Unlike her previous music videos, known for their theatrics and intricate dance numbers, Lady Gaga’s new video “Til It Happens to You” opens on a simple black and white shot of a college dorm. Like most dorms across the country, the walls are sparse cinderblock, the floors are tiled, and the desk and beds are made of heavily lacquered pinewood.
Like many dorms across the country, this set is the scene of multiple sexual assaults. More than one-in-five women are sexually assaulted or raped on college campuses each year. Lady Gaga’s video was made in conjunction with the documentary film on campus rape, The Hunting Ground, and the stories her video portrays are both unique in their details and disconcertingly familiar.
One woman is chatting with a friend who appears drunk. He tries to kiss her. She refuses. He gets violent. Another woman is getting out of the shower, and sees a guy who probably lives on her floor. He pushes her against the counter. Two friends are at a party. A guy brings them drinks he spiked. He takes them back to his room. One of them wakes up to find the guy on top of her. She pulls her unconscious friend from the room.
These are harrowing scenes to watch, but the video does not end on the nights of the assaults. Each survivor has to deal with the trauma in her own way. They pull away from their friends. One fears the bathroom and stops showering. The two friends are unable to talk about what happened and one drops out of school.
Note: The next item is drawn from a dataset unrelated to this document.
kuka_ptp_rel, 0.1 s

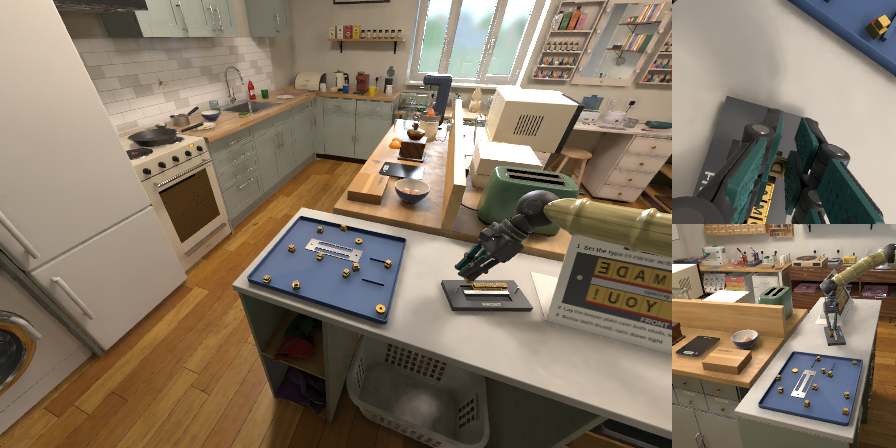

What is powerful about Lady Gaga’s video is not only the voice it gives to survivors of assault, but the complicated picture of what it means to live every day after it.
She sings, “You tell me it gets better…better in time… But how the hell could you know? How do you know?... Until it happens to you, you don’t know how it feels. ” She is unapologetic in her criticism of our responses to those who have suffered sexual assault and rape.
As a recently-graduated female college student, I am all too aware of the reality of the statistic. Each spring, students at my alma mater organize a rally as part of the international event to end sexual violence, Take Back the Night. The evening includes a chance for women to share stories of their experience with sexual assault and rape.
Just as in “Til It Happens to You,” these stories don’t involve strangers lurking on street corners. They are populated with boyfriends, girlfriends, that guy at a party, the person on your hall. They involve long-term relationships and solitary nights. They remind us that recovery is never a straight line, but a winding of good and bad days.
As more and more people share their experiences of assault and rape, we must remind ourselves what it means to be supportive of survivors.
People who have not experienced sexual assault or rape are not called to prescribe any sort of solution or “fix.” It is not our place to say, “I understand” if we do not, and cannot, understand. Instead, we are called to sit with our friends during the difficult moments, to give advice when asked, and to offer comfort when needed.
Every week it seems there is another story of the ways we, as a society, have failed rape survivors. Colleges have repeatedly demonstrated that they prioritize their own reputations over justice for survivors. When confronted with the reality many women and men face, we tell them it’s not really rape, ask what they were wearing, and tell them it would be better if they stay silent.
But survivors are refusing to stay silent. Take Back the Night allows women to share their experiences in a communal way. Hundreds of college students continue to demand that their universities be accountable for the rape culture they perpetuate. Individuals are sharing their stories with friends they trust, and even broadcast them across the country. Each story reminds us that these are not solitary events, but indicative of the culture we’ve created.
“Til it Happens to You” ends with three survivors finding the words to explain their assaults to others. With those who love and support them by their sides, they leave their dorm rooms to enter a crowd of women and men who have all bravely come forward. And behind the crowd of survivors, a woman watches them. She is our reminder that for every person who comes forward, there are many more carrying these burdens alone. She reminds us that it is our duty to stand for justice, to listen carefully and above all else, to never stop saying “I believe you” to survivors.